А через час она пошла себе рвать малину, и тогда к садовой ограде подошел в правдивом настроении отец Платон. Он увидал девушку и заговорил с ней пастырским тоном:
— Що, дівчинка — весела?.. Веселись, веселись, — іш малынку сладе́ньку… а як родышь дытынку маленьку, так тоди тобе буде по потылице…
— Зачем так? — оглянулась на него вбок Гапка, вдруг внезапно сконфуженная и огорченная… потому что — как это ни странно — Вишневского любили многие женщины, делавшиеся сначала его любовницами против своей воли. И Гапка чувствовала то же самое и спросила: зачем ей непременно надлежит быть прогнанной, как только она родит дытыну.
— А затем, — отвечал батюшка, — що на панском дворе не держат коровку по второму теленку.
Только всей и причины было со стороны отца Платона, а Гапочка была впечатлительна, особенно в новом, чутком состоянии своего организма, и стала горько плакать; но, как скрытная малороссиянка, она ни за что не хотела сказать, о чем плачет. Степан Иванович сам о всем доведался: люди видели, как священник говорил с Гапкою, и донесли пану, а тот сейчас потребовал своего духовного отца к себе на исповедь и говорит ему:
— Что такое ты насказал Гапци?
Священник не мог решиться сказать, что он говорил девушке, и говорит:
— Не помню.
Вишневский взбесился и заорал:
— Ага!.. я теперь тебя знаю: это ты сам до нее мазавься*…Ты думал, що вона мене на тебя зміняе*?
— Что вы, что вы, ваша милость…
— Нечего «моя милость». Моя милость только тем тебя помилует, что, как духовный сын твой, я бить тебя не велю, а пускай тебя уберут, як слід*, и проведут по селу, щоб бачили, якій ты паскудник…
Несчастного взяли, раздели, всунули его в рогожный куль, из которого была выставлена в прорез одна голова, и в волосы ему насыпали пуху и в таком виде провели по всему селу.
Священник ездил, жаловался, просил перевода и получил его, без всяких, впрочем, неудобных для Степана Ивановича последствий.
Отмщение ему воздал сам обиженный священник, но отмщение смешное и очень позднее. Оно открылось через много лет, когда Степан Иванович задумал выдавать замуж одну из своих дочерей. Тогда потребовалась выпись из метрических книг, и там неожиданно нашли глупую и совершенно бессмысленную запись по подчищенному, что такого-то Степана Ивановича и законной жены его родилась незаконная дочь такая-то…
Это было бессмысленно и серьезного вреда Степану Ивановичу причинить не могло, но это его ужасно сконфузило.
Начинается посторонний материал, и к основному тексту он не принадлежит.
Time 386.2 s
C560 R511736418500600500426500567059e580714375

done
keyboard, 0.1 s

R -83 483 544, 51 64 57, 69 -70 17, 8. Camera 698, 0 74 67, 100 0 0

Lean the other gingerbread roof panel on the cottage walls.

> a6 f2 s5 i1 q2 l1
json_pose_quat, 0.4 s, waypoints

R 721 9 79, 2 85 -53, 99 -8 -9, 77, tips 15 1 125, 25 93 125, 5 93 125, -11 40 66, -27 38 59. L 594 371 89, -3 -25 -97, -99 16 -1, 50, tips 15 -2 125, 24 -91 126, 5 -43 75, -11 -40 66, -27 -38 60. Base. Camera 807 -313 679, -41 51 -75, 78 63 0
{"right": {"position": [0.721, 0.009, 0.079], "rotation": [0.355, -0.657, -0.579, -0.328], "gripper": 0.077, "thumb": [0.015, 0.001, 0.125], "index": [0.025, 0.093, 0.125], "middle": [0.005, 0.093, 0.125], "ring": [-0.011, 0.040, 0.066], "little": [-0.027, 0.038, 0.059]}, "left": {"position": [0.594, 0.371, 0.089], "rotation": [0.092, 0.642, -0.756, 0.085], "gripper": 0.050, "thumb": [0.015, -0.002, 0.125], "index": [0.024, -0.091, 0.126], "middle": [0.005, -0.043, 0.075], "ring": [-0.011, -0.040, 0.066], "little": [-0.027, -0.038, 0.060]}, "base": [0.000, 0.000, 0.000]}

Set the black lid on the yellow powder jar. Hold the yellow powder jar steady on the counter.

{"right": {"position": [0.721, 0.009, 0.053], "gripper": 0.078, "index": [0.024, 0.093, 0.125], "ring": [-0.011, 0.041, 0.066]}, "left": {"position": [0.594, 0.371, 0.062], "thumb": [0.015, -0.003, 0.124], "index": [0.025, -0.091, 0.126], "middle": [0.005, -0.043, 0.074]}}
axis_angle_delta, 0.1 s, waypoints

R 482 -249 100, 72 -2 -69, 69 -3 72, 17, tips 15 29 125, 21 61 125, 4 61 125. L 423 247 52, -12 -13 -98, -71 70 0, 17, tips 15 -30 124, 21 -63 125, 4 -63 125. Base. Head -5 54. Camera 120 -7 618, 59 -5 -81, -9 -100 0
Как, с ним — и осмелились отшутить такую шутку!.. И кто же? — поп! И притом — он останется неотомщенным… потому что отец Платон раньше этого волею божиею умер.
Иначе, разумеется, Степан Иванович нашел бы его и в чужом приходе…
Таковы были дикие поступки этого оригинала, которые теперь, в наше порицаемое время, были бы невозможны или их наверное нынче зачли бы за психопатию. Но у Вишневского отдавали психопатизмом и самые его вкусы и ощущения. Он, например, не чувствовал красот природы, но любил только ночь и грозовые эффекты, а в мире животных любил только голубя и лошадей. Голуби ему нравились потому, что они «целуются», а лошади потому, что в них есть удаль, быстрота и голос… Да, да, да, — ему чрезвычайно нравился лошадиный голос, то есть ржание.
Для доставления себе удовольствия в первом роде Степан Иванович содержал перед своими окнами большую голубятню и часто по целым часам любовался, «як вони цілуются». И Степаниду Васильевну призывал к этому зрелищу.
— Смотри — целуются.
И смотрят, бывало, оба — долго, долго и наверно с хорошими мыслями.
Для конского ржанья Степан Иванович всегда ездил на жеребцах и оставался совершенно равнодушен к тому, если они производили беспорядок в каком-нибудь съезде экипажей. Но и этого ему мало было: где бы он ни заслышал конское ржание — на езде ли это или из дома, он сейчас же останавливался, поднимал перед собою палец и замирал… Наверно, ни один меломан не слушал так страстно ни Кальцоляри, ни Тамберлика, ни Патти*.